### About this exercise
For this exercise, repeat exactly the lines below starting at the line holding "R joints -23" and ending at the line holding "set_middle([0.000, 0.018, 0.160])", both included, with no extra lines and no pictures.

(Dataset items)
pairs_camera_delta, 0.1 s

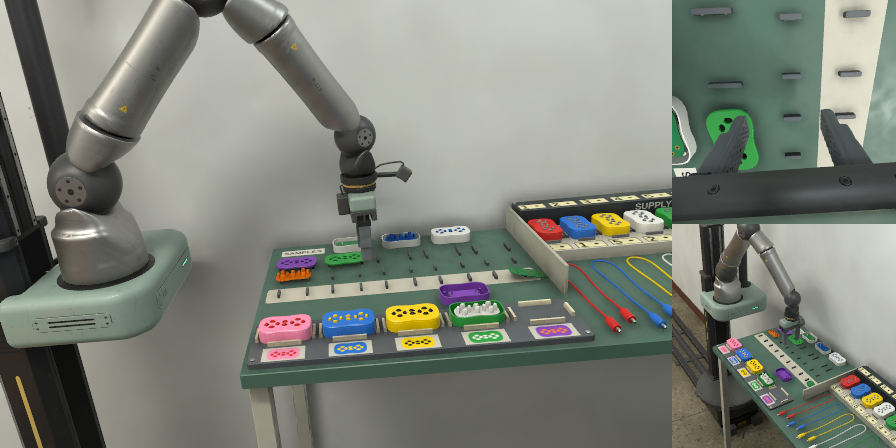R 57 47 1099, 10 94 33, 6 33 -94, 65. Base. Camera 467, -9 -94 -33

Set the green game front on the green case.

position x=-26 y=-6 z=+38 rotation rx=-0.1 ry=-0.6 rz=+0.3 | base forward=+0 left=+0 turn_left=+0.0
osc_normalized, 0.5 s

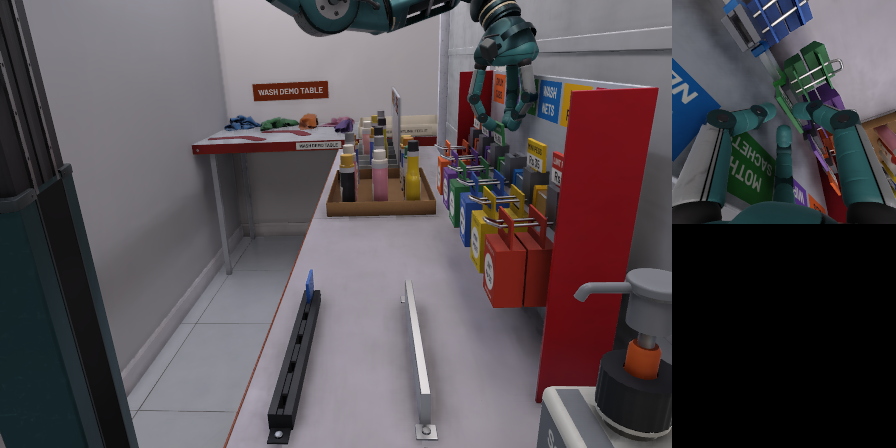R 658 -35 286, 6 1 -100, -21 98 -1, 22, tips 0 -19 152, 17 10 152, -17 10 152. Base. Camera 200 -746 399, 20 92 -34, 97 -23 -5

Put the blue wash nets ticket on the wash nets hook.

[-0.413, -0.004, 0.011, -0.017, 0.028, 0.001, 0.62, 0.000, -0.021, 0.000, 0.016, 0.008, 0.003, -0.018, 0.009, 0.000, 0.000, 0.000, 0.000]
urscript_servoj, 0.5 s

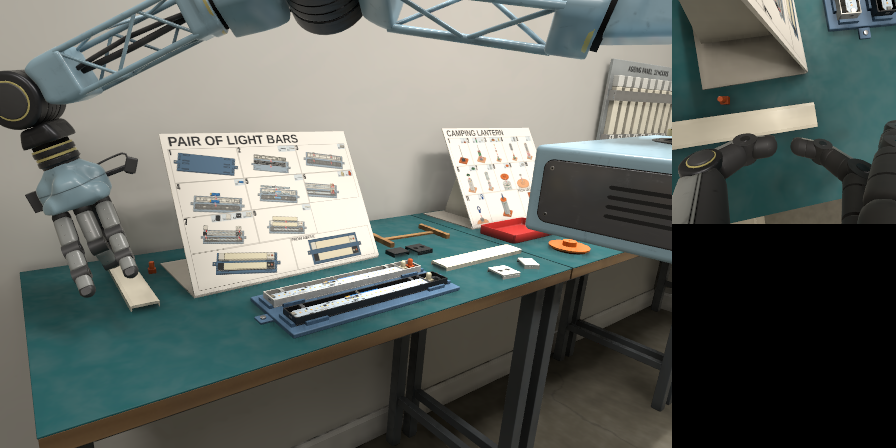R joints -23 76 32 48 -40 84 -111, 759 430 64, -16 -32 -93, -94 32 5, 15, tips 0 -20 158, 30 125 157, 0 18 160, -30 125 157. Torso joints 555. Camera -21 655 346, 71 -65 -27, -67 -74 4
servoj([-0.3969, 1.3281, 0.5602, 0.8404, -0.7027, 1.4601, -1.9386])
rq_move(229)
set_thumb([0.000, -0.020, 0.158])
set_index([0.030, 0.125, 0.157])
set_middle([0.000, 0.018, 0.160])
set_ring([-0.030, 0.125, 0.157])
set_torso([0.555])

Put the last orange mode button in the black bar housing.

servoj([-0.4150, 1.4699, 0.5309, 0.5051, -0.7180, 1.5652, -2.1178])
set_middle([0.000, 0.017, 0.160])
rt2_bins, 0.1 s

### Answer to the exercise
R joints -23 76 32 48 -40 84 -111, 759 430 64, -16 -32 -93, -94 32 5, 15, tips 0 -20 158, 30 125 157, 0 18 160, -30 125 157. Torso joints 555. Camera -21 655 346, 71 -65 -27, -67 -74 4
servoj([-0.3969, 1.3281, 0.5602, 0.8404, -0.7027, 1.4601, -1.9386])
rq_move(229)
set_thumb([0.000, -0.020, 0.158])
set_index([0.030, 0.125, 0.157])
set_middle([0.000, 0.018, 0.160])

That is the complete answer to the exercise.